Breakdown rally length
Another commonly used analysis in tennis is breakdown the rally lengths.
Rally lengths of 0-4 shots are the most common, on average, and occur about 70% of the time (on both the male and female circuits). Rally lengths between 5-8 shots occur about 20% of the time and the remaining 9 and up rally lengths occur about 10% of the time.
The ratio of the breakdowns, and its winning percentage usually represent the strategy of the game plan, and its effectiveness. For example, if the short rally has a high percentage (>=70%) and you are also winning at a decent rate (>-55%), that means you are playing an aggressive game and it is also effective.
For me, I am more defensive player and I don’t have a big serve (yet). So my game strategy is usually drag the rally longer and wait for my opportunity to approach nets, hitting winner with angles, or use topin to entice unforced errors from my opponents .
Here is the steps to complete this analysis using the data we exported from the app.
- Step 1: Create a calculated column from the “Points” table, from the data model we have created in the previous step
Rally Length=CALCULATE(COUNTROWS(RELATEDTABLE(Shots)),Shots[Stroke]<>"Serve"&&Shots[Stroke]<>"Overhead")
- Step 2: Create a pivot table like below:
- Filter: None
- Rows: Rally Length – the newly created calculated column
- Metrics: Point(Count)
The final result looks like the chart above.
When we add up the points with 0-4 rallies, it is 63 % of our total points – that is quite close to the 70% benchmark. (We are counting 0, 1 and 2 rally length here because we need to double the actual rallies by two since this didn’t include my opponent’s shot).
In this particular example, it becomes clear that my advantage is actually from the longer rally, which validate my strength of stronger defense. – I am winning 61% (14 out of 23 ) of points with rally length of 4 and above. However it only consist of 21% of the total points. If I can keep the game in the longer rally, I got higher chance of winning the points.
What’s next?
In this blog I have shared two advanced metrics and analysis you can use, with the exported dataset from the Swing App. You can use these two analysis to get deeper insights into the first and second serve, as well as the rally length success rate.

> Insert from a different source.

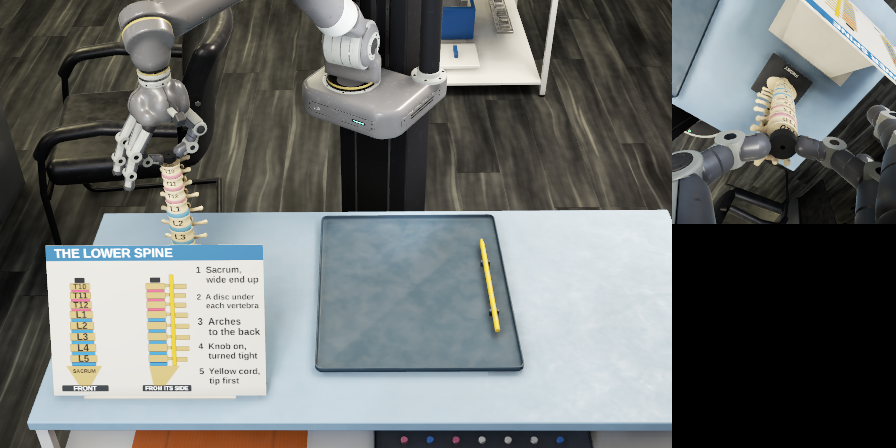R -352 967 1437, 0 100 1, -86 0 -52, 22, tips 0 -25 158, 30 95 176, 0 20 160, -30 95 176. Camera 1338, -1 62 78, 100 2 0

Some of my early post back in 2017 are still receiving lots of traffic from Google on a daily basis. The contents is a bit outdated so I am planning to do some update.
The other thing I am thinking and planning to do is to create my own tennis automated data flow and dashboard. Once the game is completed and tracked, I just need to pull the data out and save it into my own cloud storage. And the script can run the clean, transform and data into a readable format. The tennis question is always
- How was my serve today?
- How did I execute my game plan ?
- How can I improve my game next time with the same opponent?
The app keep getting better
The Swing app made a couple of key updates this year as I am writing this post. The fact that the team is keep pushing for new boundary and trying out new features, including the recent updates on AI and video tracking (The app itself actually changed it name to SwingVision, and I am not a fan for it). Those are exciting and from business and funding perspective I also understand the importance.
I do plan to try out the video tracking once I can buy the wider lense it is recommending. Having taping the game a few times with regular iPhone Xs camera, the accuracy of the data is no were near close to the Watch version.
What’s missing to me is the ability to customize the watch button when recording points. It is quite annoying to toggle just to find the “Ace”, and I would love to move the “force error” section into the bottom section, as I don’t like to use them. Even this recently published New York Times article mentioned ” Forced errors are not a line item on the tournament statistics page. ” As I understand the importance of it, it can be calculated by using total points, subtract winners, unforced errors, Aces and serve winner.